Ирис подбежала к коробке в углу, сдернула с нее чехол, подняла крышку. На нее уставился медный раструб.
– На нем пыль, его давно не включали!
– Простите, мой недочет. Сегодня же велю горничной заняться тщательной уборкой. Господин барон не любил громкой музыки, госпожа Эрколе иногда слушает записи опер. Однажды Даниэль привез друзей, они устроили вечеринку с граммофоном. На следующее утро был большой скандал. Его милость запретил делать это впредь, а госпожа Эрколе неделю мучилась головной болью.
– А вот и пластинка с танцевальной музыкой, – Ирис вытряхнула из бумажного конверта черный круг. – Арман, покажите мне, как танцевать ландлер. Вы же умеете, верно?
– Да, – он нахмурился. – Но не уверен, что это хорошая идея.
– Это отличная идея. Мы включим музыку тихо, никто и не услышит. Ну же, давайте! Неужели вам не хочется расслабиться после рабочего дня?
– Хорошо, – вдруг сказал Рекстон после недолгого раздумья. – Удовлетворю вашу прихоть.

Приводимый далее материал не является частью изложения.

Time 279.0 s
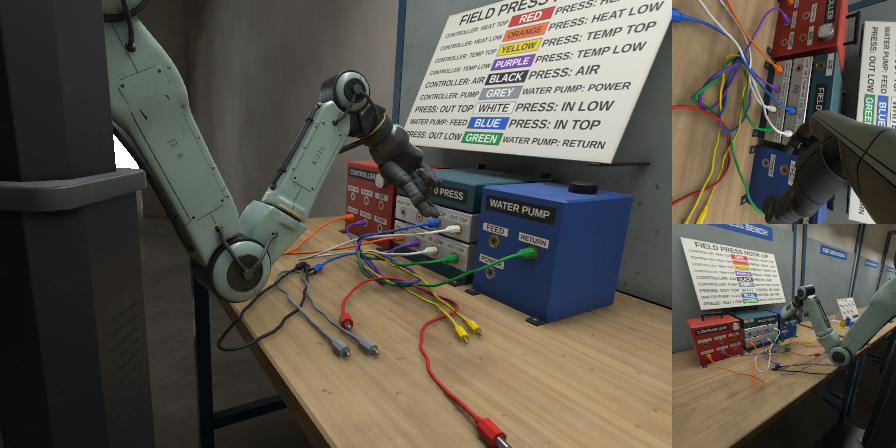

Он поставил пластинку, покрутил ручку.
– Стойте! Давайте потушим свет, – Ирис дернула за кисточку; люстра погасла, комната погрузилась в синий сумрак.
Рекстон достал из кармана зажигалку, обошел комнату и зажег свечи в канделябрах. Огни мягко плясали на позолоченных обоях и хрустальных вазах. Ирис охватило ощущение праздника.
Рекстон опустил иглу; по комнате потекла вкрадчивая, тревожно-щемящая музыка.
– Положите мне руку на плечо, – негромко приказал Рекстон. – Вот так.
Тембр его голоса стал ощутимо ниже, отчего по коже живота Ирис пробежала дрожь.
Его рука легла на спину Ирис. Она невольно выпрямилась и подалась к нему; ее грудь коснулась жесткой ткани лацканов его костюма.
Она подняла голову и ее глаза встретились с глазами партнера. В зрачках Рекстона отражался янтарный огонек свечи, под скулами залегли тени.
– Танец на три счета. Шагаем с левой ноги. Раз…
Ирис моментально подхватила ритм. Они скользили и кружились по комнате в переливающихся отблесках свечей, как в волшебном сне.